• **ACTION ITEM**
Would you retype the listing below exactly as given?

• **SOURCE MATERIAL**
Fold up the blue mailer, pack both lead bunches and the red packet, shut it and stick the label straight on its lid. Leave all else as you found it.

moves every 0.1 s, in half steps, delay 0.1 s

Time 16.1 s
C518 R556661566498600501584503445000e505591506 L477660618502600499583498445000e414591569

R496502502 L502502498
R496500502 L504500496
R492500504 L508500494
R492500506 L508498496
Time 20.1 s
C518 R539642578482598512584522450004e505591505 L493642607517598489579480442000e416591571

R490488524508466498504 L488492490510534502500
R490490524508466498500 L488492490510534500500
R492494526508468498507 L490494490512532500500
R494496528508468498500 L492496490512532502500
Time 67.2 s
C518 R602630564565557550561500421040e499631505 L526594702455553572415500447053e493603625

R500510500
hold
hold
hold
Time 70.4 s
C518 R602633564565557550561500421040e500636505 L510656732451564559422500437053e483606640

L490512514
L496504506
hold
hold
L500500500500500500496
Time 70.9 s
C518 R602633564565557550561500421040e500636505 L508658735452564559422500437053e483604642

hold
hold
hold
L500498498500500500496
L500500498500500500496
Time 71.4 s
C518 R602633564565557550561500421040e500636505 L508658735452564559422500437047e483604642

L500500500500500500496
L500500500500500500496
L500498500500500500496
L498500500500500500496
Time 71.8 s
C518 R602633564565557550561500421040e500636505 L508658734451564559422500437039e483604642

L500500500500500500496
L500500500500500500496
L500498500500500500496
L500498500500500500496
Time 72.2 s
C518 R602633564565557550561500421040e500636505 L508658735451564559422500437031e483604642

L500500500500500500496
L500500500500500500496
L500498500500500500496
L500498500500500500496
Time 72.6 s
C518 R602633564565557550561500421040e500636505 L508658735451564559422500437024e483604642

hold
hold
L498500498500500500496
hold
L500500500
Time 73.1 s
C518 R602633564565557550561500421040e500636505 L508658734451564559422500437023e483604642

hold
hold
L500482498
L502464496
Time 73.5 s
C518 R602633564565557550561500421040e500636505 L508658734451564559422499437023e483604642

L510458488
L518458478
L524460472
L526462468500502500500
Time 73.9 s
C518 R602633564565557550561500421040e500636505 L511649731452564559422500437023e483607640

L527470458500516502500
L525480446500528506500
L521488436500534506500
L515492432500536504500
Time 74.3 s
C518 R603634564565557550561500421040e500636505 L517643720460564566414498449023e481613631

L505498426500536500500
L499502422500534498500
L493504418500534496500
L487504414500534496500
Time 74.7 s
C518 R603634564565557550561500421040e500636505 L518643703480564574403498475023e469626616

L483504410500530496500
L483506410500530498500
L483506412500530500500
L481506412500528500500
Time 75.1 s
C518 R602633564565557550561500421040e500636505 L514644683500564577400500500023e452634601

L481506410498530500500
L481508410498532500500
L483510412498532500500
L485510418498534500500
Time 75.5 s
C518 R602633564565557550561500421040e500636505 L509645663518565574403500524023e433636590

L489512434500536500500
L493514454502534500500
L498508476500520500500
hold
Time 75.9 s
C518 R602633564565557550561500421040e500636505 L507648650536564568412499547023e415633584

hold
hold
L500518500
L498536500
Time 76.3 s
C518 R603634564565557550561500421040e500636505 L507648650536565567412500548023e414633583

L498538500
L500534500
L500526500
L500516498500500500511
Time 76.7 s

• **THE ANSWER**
Fold up the blue mailer, pack both lead bunches and the red packet, shut it and stick the label straight on its lid. Leave all else as you found it.

moves every 0.1 s, in half steps, delay 0.1 s

Time 16.1 s
C518 R556661566498600501584503445000e505591506 L477660618502600499583498445000e414591569

R496502502 L502502498
R496500502 L504500496
R492500504 L508500494
R492500506 L508498496
Time 20.1 s
C518 R539642578482598512584522450004e505591505 L493642607517598489579480442000e416591571

R490488524508466498504 L488492490510534502500
R490490524508466498500 L488492490510534500500
R492494526508468498507 L490494490512532500500
R494496528508468498500 L492496490512532502500
Time 67.2 s
C518 R602630564565557550561500421040e499631505 L526594702455553572415500447053e493603625

R500510500
hold
hold
hold
Time 70.4 s
C518 R602633564565557550561500421040e500636505 L510656732451564559422500437053e483606640

L490512514
L496504506
hold
hold
L500500500500500500496
Time 70.9 s
C518 R602633564565557550561500421040e500636505 L508658735452564559422500437053e483604642

hold
hold
hold
L500498498500500500496
L500500498500500500496
Time 71.4 s
C518 R602633564565557550561500421040e500636505 L508658735452564559422500437047e483604642

L500500500500500500496
L500500500500500500496
L500498500500500500496
L498500500500500500496
Time 71.8 s
C518 R602633564565557550561500421040e500636505 L508658734451564559422500437039e483604642

L500500500500500500496
L500500500500500500496
L500498500500500500496
L500498500500500500496
Time 72.2 s
C518 R602633564565557550561500421040e500636505 L508658735451564559422500437031e483604642

L500500500500500500496
L500500500500500500496
L500498500500500500496
L500498500500500500496
Time 72.6 s
C518 R602633564565557550561500421040e500636505 L508658735451564559422500437024e483604642

hold
hold
L498500498500500500496
hold
L500500500
Time 73.1 s
C518 R602633564565557550561500421040e500636505 L508658734451564559422500437023e483604642

hold
hold
L500482498
L502464496
Time 73.5 s
C518 R602633564565557550561500421040e500636505 L508658734451564559422499437023e483604642

L510458488
L518458478
L524460472
L526462468500502500500
Time 73.9 s
C518 R602633564565557550561500421040e500636505 L511649731452564559422500437023e483607640

L527470458500516502500
L525480446500528506500
L521488436500534506500
L515492432500536504500
Time 74.3 s
C518 R603634564565557550561500421040e500636505 L517643720460564566414498449023e481613631

L505498426500536500500
L499502422500534498500
L493504418500534496500
L487504414500534496500
Time 74.7 s
C518 R603634564565557550561500421040e500636505 L518643703480564574403498475023e469626616

L483504410500530496500
L483506410500530498500
L483506412500530500500
L481506412500528500500
Time 75.1 s
C518 R602633564565557550561500421040e500636505 L514644683500564577400500500023e452634601

L481506410498530500500
L481508410498532500500
L483510412498532500500
L485510418498534500500
Time 75.5 s
C518 R602633564565557550561500421040e500636505 L509645663518565574403500524023e433636590

L489512434500536500500
L493514454502534500500
L498508476500520500500
hold
Time 75.9 s
C518 R602633564565557550561500421040e500636505 L507648650536564568412499547023e415633584

hold
hold
L500518500
L498536500
Time 76.3 s
C518 R603634564565557550561500421040e500636505 L507648650536565567412500548023e414633583

L498538500
L500534500
L500526500
L500516498500500500511
Time 76.7 s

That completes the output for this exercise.